Mesh::display() calls scheduleRender, the latter appends small RenderData structure to render list. RenderData contains links to index and vertex buffers, backlinks to mesh and material, sorting keys and some other data
After sorting etc. a Material::render is called
The reason is, that only material instance (which manages shaders) knows, what actual data it requires (vertexes, normals, texcoods, colors, all kinds of matrices, special textures, lights, reflections, sky, aerial thickness etc. etc.)

That is a good insight.

With this in mind, I have redesigned what I pasted earlier. So what if CDrawable would consist of virtual functions for binding all sorts of arrays. It would allow passing shader varying and uniform locations.

This gets a bit lengthy, but hopefully it is not too messy.

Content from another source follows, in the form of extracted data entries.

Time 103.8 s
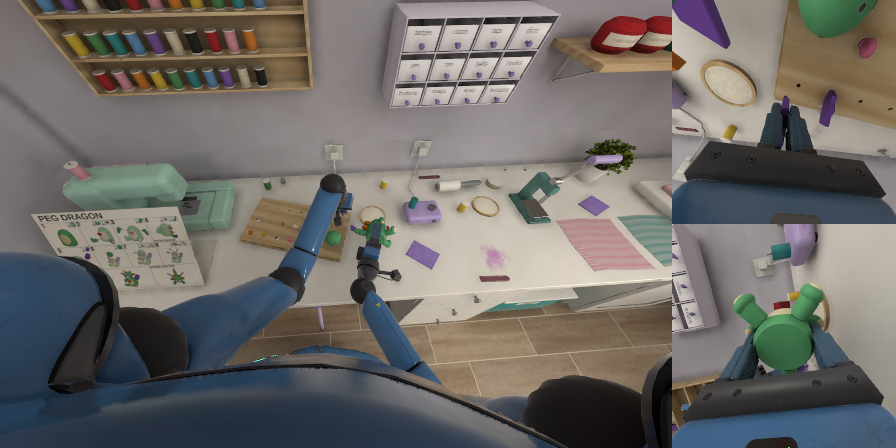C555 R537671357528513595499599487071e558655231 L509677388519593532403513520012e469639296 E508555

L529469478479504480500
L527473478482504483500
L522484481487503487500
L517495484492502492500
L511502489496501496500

The beef is in the function drawDrawables, which can draw culled and sorted object instances while shaders, geometry and culling are well decoupled in the code.







// cullable.hh



// Just a very basic class to be used by a quadtree or some other vis.

class CCullable

{

public:

  vector3f getOrigin() const;

  vector3f getBoxSize() const;

  vector3f getAlignedBoxSize() const;

};



// quadtree.hh



#include "cullable.hh"



class CQuadNode

{

private:

  // The outer vector is for groupping cullables by their kind.

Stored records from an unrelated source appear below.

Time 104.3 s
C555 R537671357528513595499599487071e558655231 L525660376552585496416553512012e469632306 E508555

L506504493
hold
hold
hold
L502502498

  // I want to cull meshes, particle systems and so on with a single tree.

  vector<vector<CCullable*>> pCullables;

  CQuadNode *children[4];

};



class CQuadTree

{

private:

  CQuadNode *root;



public:

  void insertCullables(const vector<CCullable*> &cullables, int group);



  // Return indices to visible cullables for each group.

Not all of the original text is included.